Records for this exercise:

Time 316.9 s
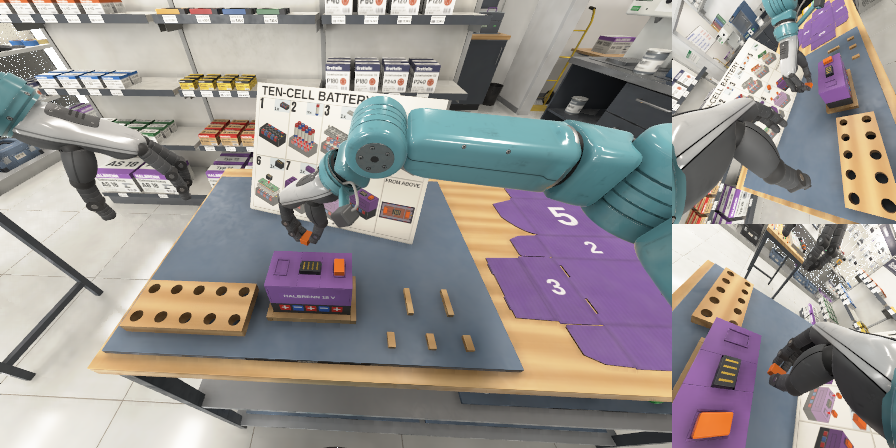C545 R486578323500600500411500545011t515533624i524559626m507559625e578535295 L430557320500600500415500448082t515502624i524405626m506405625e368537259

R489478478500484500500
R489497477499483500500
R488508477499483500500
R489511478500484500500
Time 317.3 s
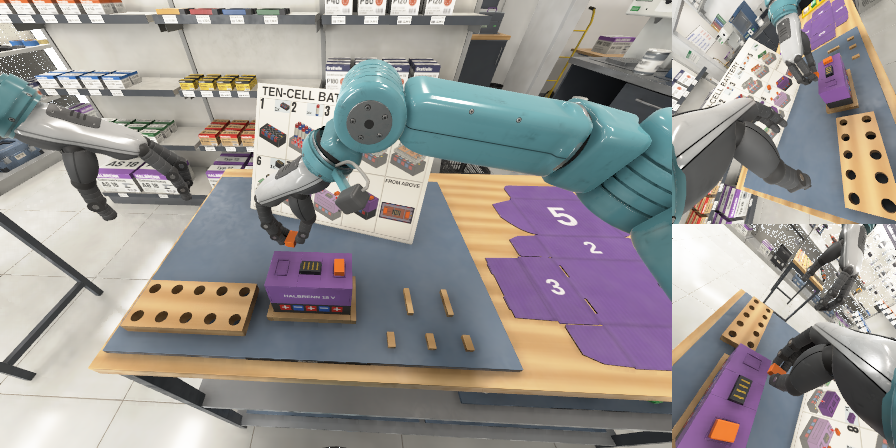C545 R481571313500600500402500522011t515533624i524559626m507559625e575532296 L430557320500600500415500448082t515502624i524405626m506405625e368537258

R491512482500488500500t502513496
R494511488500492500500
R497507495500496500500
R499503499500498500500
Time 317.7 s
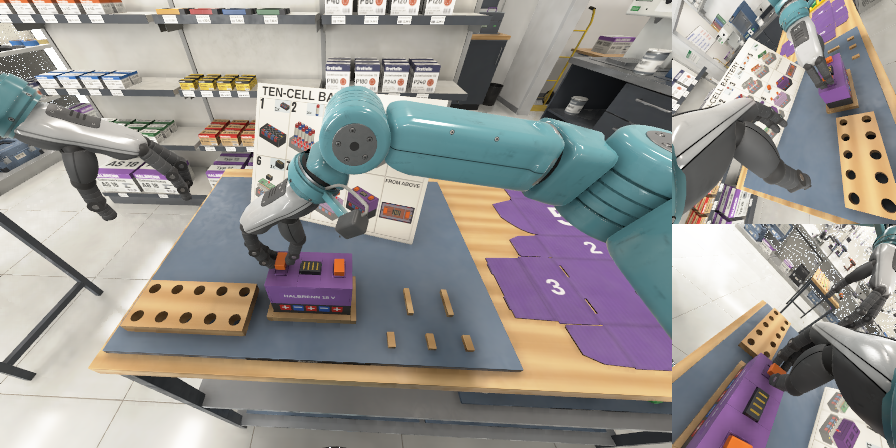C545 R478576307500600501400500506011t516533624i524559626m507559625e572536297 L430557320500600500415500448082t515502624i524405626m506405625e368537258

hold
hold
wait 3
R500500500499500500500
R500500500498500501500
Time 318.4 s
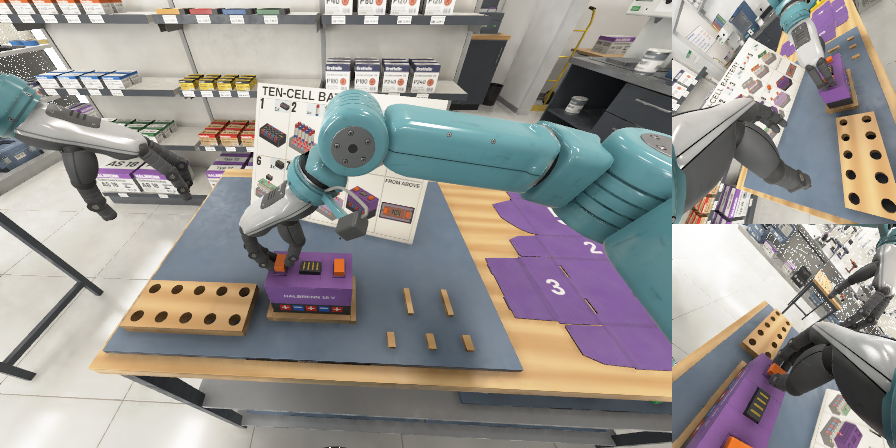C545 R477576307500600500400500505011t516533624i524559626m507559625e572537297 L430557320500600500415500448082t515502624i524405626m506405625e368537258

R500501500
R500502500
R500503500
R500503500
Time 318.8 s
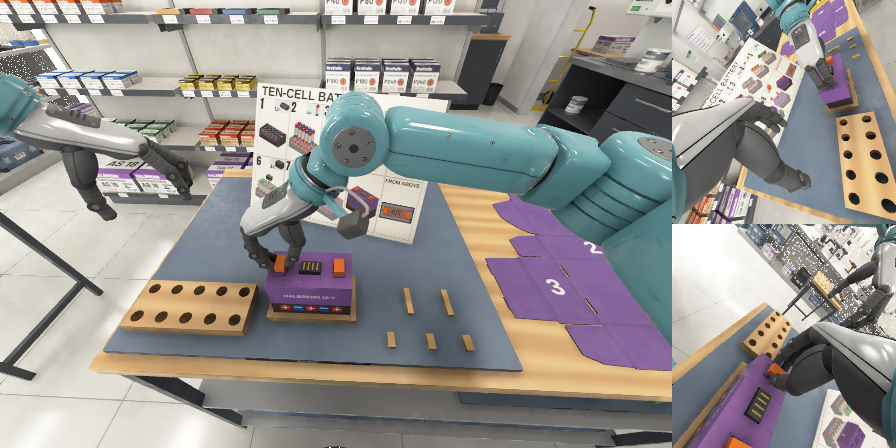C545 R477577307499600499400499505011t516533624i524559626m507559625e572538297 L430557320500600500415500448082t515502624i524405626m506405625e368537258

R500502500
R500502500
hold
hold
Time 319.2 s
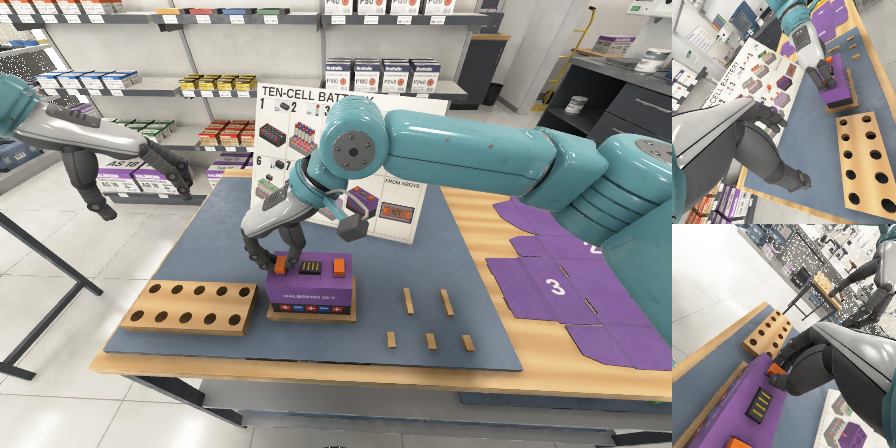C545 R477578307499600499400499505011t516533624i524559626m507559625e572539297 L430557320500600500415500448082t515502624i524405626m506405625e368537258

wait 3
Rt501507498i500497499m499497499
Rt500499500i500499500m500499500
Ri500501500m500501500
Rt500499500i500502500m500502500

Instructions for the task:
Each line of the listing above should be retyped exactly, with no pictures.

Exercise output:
Time 316.9 s
C545 R486578323500600500411500545011t515533624i524559626m507559625e578535295 L430557320500600500415500448082t515502624i524405626m506405625e368537259

R489478478500484500500
R489497477499483500500
R488508477499483500500
R489511478500484500500
Time 317.3 s
C545 R481571313500600500402500522011t515533624i524559626m507559625e575532296 L430557320500600500415500448082t515502624i524405626m506405625e368537258

R491512482500488500500t502513496
R494511488500492500500
R497507495500496500500
R499503499500498500500
Time 317.7 s
C545 R478576307500600501400500506011t516533624i524559626m507559625e572536297 L430557320500600500415500448082t515502624i524405626m506405625e368537258

hold
hold
wait 3
R500500500499500500500
R500500500498500501500
Time 318.4 s
C545 R477576307500600500400500505011t516533624i524559626m507559625e572537297 L430557320500600500415500448082t515502624i524405626m506405625e368537258

R500501500
R500502500
R500503500
R500503500
Time 318.8 s
C545 R477577307499600499400499505011t516533624i524559626m507559625e572538297 L430557320500600500415500448082t515502624i524405626m506405625e368537258

R500502500
R500502500
hold
hold
Time 319.2 s
C545 R477578307499600499400499505011t516533624i524559626m507559625e572539297 L430557320500600500415500448082t515502624i524405626m506405625e368537258

wait 3
Rt501507498i500497499m499497499
Rt500499500i500499500m500499500
Ri500501500m500501500
Rt500499500i500502500m500502500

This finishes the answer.